The following characters – []{}().+*\|^$ are native to regex. If you need to use them as literals you need to escape them by preceding it with \, for eg – \{. Now what do these do -

Regex Character
What it is
Examples
[] Character class [abcd] – Anything that is either one of a,b,c or d.
[^abcd] Match anything which is neither of a,b,c or d
. Dot character class Matches any single character except \n
* Star Matches any character class preceding it; of any length including 0 length. So, if you use .*cat, it will match pussycat and also cat
+ Plus Matches anything of length >=1. So, if you use .+cat, it will match pussycat and but not cat
| Alternation This works similar to a ‘or’ in a regex. If you want to match dog in the string My dogs name is Tiger, but also match cat in My cats name is puff. These are almost similar string and so your regex would be My cats|dogs name is .*
{} Limited Repitition Let say you want to ensure the number of times a pattern is to be matched. Or even better, you know the minimum and the maximum. In such a case you would use {}. For eg – [0-9]{2,5} means match it to any 2 digit, 3digit, 4 digit or 5 digit number ( with leading zeros). If you want only 2 digit numbers – [0-9]{2}, or if you want atleast 2 digit numbers [0-9]{2,} (note the comma ,)
$ End line Anchor This is a regex end line anchor. If your regex ends with this character, you are trying to say that ‘The pattern must occur at end of line’. For eg, If you want to ensure that the match ends with your pattern like I am What I am, if you search using am, it will match both but if you search am$, it matches the last one only.
^ Start line anchor This is a regex start line anchor. If your regex starts with this character, you are trying to say that ‘The pattern must occur at the start of line’. For eg, If you want to ensure that the match starts with your pattern like I am What I am, if you search using I, it will match both but if you search ^I, it matches the first one only.
^$ Caret Dollar Remember, you can also use ^$ in the same regex and in this case it would mean that the line must contain exaclty the pattern. For eg, your input is a large file with text on every line and you are trying to pull out a key of length 10 which can contain characters and numbers you would say – ^[0-9A-Za-z]{10}$

The Advanced

Now that you have a basic grasp of regex writing, it is time to learn some more advanced stuff.

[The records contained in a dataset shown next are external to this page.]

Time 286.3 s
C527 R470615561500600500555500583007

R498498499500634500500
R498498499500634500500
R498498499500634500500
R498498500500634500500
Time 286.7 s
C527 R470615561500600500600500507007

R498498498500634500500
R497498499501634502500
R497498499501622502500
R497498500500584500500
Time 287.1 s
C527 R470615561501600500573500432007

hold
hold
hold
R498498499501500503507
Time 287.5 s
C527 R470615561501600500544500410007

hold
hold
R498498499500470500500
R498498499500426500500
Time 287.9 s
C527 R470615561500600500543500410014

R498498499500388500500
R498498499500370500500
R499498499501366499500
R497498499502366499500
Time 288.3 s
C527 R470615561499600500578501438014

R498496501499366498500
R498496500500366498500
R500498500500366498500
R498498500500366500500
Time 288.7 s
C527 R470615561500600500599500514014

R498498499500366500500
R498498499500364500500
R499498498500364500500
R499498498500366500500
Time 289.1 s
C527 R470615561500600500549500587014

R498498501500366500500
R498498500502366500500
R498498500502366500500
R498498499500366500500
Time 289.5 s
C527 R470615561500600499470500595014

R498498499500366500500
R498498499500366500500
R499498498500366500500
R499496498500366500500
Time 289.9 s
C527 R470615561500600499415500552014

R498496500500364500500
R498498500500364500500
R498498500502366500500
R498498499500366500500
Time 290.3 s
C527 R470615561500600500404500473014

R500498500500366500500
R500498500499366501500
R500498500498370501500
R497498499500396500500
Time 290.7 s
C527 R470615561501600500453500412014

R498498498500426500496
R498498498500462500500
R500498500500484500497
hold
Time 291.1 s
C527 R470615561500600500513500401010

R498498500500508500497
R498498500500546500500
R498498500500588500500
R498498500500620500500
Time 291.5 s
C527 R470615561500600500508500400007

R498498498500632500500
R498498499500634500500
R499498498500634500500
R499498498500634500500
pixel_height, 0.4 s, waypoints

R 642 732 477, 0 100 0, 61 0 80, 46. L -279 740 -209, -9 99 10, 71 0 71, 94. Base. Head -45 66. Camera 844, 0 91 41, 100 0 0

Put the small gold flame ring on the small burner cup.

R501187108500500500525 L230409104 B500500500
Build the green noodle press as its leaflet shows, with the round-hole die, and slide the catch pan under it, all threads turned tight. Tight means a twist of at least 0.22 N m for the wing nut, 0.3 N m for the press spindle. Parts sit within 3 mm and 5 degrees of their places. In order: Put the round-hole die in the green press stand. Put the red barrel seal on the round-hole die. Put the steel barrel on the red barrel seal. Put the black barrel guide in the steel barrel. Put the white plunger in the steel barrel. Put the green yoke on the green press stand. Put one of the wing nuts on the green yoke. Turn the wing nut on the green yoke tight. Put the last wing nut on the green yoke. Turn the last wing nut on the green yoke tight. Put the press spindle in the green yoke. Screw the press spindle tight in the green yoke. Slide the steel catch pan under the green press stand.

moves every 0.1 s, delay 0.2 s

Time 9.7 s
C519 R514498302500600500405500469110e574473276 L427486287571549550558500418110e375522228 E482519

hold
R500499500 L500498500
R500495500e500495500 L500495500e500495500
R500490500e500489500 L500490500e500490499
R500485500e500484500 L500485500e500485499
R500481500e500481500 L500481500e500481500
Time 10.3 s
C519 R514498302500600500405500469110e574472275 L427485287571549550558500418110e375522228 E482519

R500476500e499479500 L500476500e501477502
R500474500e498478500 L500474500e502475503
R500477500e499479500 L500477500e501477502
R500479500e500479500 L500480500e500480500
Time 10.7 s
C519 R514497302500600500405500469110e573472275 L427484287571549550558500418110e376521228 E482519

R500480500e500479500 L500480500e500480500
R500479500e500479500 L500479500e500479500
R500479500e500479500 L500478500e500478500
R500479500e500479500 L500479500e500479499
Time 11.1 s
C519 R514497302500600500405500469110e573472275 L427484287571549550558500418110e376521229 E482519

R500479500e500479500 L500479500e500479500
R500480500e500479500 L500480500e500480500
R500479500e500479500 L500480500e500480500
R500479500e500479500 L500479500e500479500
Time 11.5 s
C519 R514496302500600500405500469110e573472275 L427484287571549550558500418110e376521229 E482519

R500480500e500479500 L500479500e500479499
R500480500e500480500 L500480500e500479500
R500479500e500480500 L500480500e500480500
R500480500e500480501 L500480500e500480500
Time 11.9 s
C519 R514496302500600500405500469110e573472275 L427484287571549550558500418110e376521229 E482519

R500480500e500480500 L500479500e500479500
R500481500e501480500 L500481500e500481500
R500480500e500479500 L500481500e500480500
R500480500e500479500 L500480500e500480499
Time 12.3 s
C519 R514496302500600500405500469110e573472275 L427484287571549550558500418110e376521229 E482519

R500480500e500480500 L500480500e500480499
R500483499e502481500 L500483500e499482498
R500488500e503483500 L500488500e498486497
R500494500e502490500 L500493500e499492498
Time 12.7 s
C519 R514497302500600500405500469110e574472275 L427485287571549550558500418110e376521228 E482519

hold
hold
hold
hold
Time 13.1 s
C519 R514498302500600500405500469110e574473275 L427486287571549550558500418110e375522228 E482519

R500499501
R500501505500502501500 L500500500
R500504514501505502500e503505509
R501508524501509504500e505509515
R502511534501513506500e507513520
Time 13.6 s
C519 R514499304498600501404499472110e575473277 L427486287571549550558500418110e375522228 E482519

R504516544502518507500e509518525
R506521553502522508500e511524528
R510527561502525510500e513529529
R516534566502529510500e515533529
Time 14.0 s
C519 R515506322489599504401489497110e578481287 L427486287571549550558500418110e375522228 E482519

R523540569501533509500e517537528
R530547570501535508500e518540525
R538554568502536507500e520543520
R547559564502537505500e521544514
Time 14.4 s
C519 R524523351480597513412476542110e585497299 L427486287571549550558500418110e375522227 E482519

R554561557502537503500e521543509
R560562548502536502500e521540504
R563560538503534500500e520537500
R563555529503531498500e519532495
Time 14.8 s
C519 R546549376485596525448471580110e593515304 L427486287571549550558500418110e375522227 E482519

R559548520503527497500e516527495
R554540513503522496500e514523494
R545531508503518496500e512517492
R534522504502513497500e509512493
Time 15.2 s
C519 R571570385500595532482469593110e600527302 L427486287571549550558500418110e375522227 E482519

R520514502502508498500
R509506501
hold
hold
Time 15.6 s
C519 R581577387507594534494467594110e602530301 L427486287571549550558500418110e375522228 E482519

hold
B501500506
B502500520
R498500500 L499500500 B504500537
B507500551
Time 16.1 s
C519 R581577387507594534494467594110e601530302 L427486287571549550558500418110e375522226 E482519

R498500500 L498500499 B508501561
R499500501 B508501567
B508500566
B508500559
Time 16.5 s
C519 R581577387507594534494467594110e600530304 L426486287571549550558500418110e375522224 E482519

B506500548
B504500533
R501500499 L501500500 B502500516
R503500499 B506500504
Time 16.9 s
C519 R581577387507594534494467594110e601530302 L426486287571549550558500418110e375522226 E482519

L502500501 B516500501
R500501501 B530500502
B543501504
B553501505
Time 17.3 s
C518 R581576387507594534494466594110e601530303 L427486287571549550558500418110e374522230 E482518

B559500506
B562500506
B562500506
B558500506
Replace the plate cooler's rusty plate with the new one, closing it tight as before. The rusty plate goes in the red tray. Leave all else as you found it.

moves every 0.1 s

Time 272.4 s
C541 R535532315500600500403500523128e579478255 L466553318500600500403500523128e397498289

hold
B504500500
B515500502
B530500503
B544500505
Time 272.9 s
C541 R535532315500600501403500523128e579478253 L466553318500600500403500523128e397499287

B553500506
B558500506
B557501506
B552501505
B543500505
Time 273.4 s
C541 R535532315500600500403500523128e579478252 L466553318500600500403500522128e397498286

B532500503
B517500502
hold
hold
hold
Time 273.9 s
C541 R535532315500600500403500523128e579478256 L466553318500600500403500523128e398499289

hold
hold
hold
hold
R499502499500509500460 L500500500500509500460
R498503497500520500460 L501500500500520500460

Grouping & Back Referencing

If you are looking to group a pattern so that another operation can be applied to it, like (ash)+ will match ash, ashash but not ashas. But this would be a very primitive usage of this character. The more powerful usage is in backreferencing. When you put a pattern into a (), you tell the regex engine to store the match internally so that you can access it later. To use a matched pattern as a pattern again, you can use \ followed by a number. This number is the sequence of back reference. If you say \1, then it means the pattern matched with the first set of parenthesis. For eg, if you want to write a regex, which will match html starting and closing tags, you can use

<([A-Z][A-Z0-9]*)\b[^>]*>(.*)?</\1>

A language like Perl allows you to return backreferences. In the above example, to get the tag, you would use $1 and to see inside this tag you would use $2 (since the second time () used contains the html inside this tag).

Optional Items and Regex Greediness

Suppose you want to use a regex to match an HTML tag, assuming your input is a well formed HTML file.

You would think that  <.+> will solve easily. But be surprised when they test it on a string like This is my <TAG>first</TAG> test. You might expect the regex to match <TAG> and when continuing after that match, </TAG>.

But it does not. The regex will match <TAG>first</TAG>; not what we wanted. The reason is that the plus is greedy. That is, the plus causes the regex engine to repeat the preceding token as often as possible. Only if that causes the entire regex to fail, will the regex engine backtrack. That is, it will go back to the plus, make it give up the last iteration, and proceed with the remainder of the regex. To avoid such pitfalls, use ?. You can see this in the above regex.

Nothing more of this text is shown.